Robert Graves started the theory that Eueope and most of the world was in fact matriarchal and worshipped the Goddess. Women were in control of everything and men were no where near as powerful. With the coming of patriarchal invaders from the East and Greece men rose in positions of power. In an act of Iconotropy the male dominated religions including Christianity stole from this relgions and it's holidays. It si clear that Robert Graves did some. let us say biased researched. He would pick and choose from different reserachers and take what he found use ful, at tiomes even bending the information to fit his theory. Some authors that influenced him were Edward Davies, Margaret Murray and James Frazier. Margaret Murray was the Egyptologist who made the claim that Witch craft was a Pagan survival. He theory was pooh poohed and Graves would add to it saying that not only was witchcraft a survival but also the Druidic Bards were another survival. James Frazier wrote the Golden Bough which spoke of the sacrifical king. THis too would be lifted by Graves. Edward Davies believed that Druids were desecended from Israelite Phoenicians from teh Middle East.
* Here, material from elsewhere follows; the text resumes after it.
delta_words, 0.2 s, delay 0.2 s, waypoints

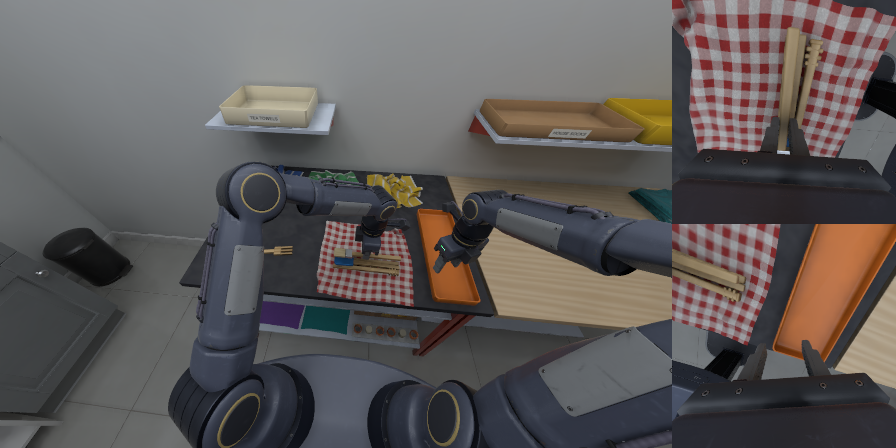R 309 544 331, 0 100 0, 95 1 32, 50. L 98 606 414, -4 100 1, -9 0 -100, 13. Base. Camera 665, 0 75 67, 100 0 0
THese theories have been bashed. THe Druid bards had long been influenced by Christianity and the Greek/Roman myth that filtered into Europe. THe Caballah of the 10th century infiltrated the baric schools as well. MAny Druidic stories that we have come to know are in fact no more then a few hundred years old with many revisions at that. ANyone getting into Paganism would be well advised to red this book either before or alongside RObert Graves work. Some parts of the Robert Graves book are very hard to understand, Mark Carter explains it in depth and makes it understandable. More over the theories have been proven false. The research is well documented with footnote going through out the book. "Stalking the Goddes" is scholarly for the laymnan and an be difficult at time. Best to focus and stay focused when reading this one.
The "White Goddess" was influential in forming many of our current ideas about ancient matriarchical societies and early paganism. A book like "Stalking the Goddess" is long overdue, and Mr. Carter deserves a big THANK YOU for finally bringing these insights into the roots of paganism, Wicca, and modern Goddess tradition into the real world.